2013-05-30 Thread Stefan Behrens
On Thu, 30 May 2013 08:32:35 -0400, Josef Bacik wrote:
 On Thu, May 30, 2013 at 05:17:06AM -0600, Papp Tamas wrote:
 hi All,

 I'm new on the list.

 System:
 Distributor ID:  Ubuntu
 Description: Ubuntu 13.04
 Release: 13.04
 Codename:raring

 Linux ctu 3.8.0-19-generic #30-Ubuntu SMP Wed May 1 16:35:23 UTC 2013 x86_64 
 x86_64 x86_64 GNU/Linux

 The symptom is the same with Saucy 3.9 kernel.
 
 Can you try btrfs-next
 
 git://git.kernel.org/pub/scm/linux/kernel/git/josef/btrfs-next.git
 
 if it's still not fixed please file a bug at bugzilla.kernel.org and make sure
 the component is set to btrfs.  Thanks,

Papp is using an Intel X18-M/X25-M/X25-V G2 SSD. At least with an Intel
X25 SSD that identifies itself with INTEL SSDSA2M080 and on one with
the ID INTEL SSDSA2M040, I've tested whether they honor the flush
request. And these two SSDs don't do so, they ignore it.

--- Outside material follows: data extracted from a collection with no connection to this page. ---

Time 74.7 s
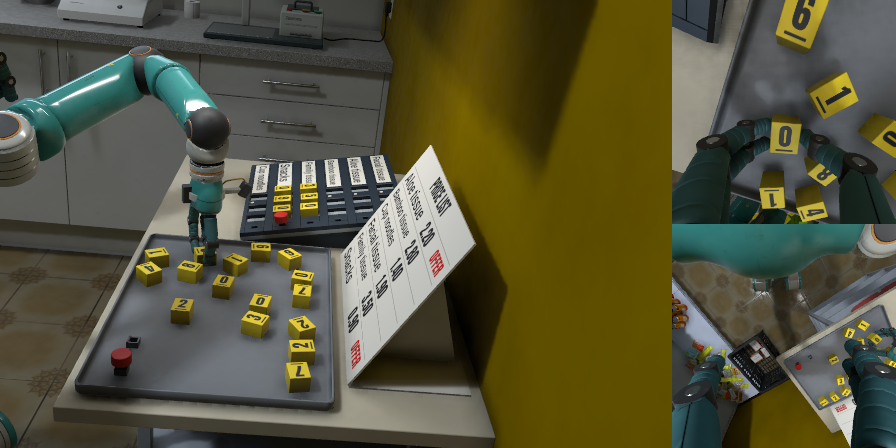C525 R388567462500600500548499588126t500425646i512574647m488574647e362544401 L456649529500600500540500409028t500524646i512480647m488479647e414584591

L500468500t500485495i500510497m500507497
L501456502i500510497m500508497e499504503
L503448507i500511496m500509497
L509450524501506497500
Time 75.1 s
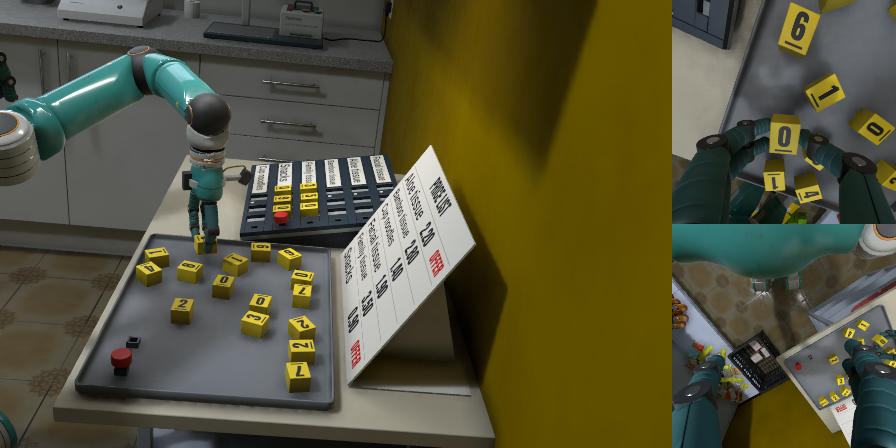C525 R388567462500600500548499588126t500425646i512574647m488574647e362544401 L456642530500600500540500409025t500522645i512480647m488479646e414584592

If you cut the
power after a flush request completes, the data that was written before
the flush request is gone, the write cache was _not_ flushed.

You can only disable the write cache during/after every boot hdparm -W
0 /dev/sd... (which reduces the SSDs write speed to about 4 MB/s), or
avoid such SSDs, or prepare to restore from backup occasionally.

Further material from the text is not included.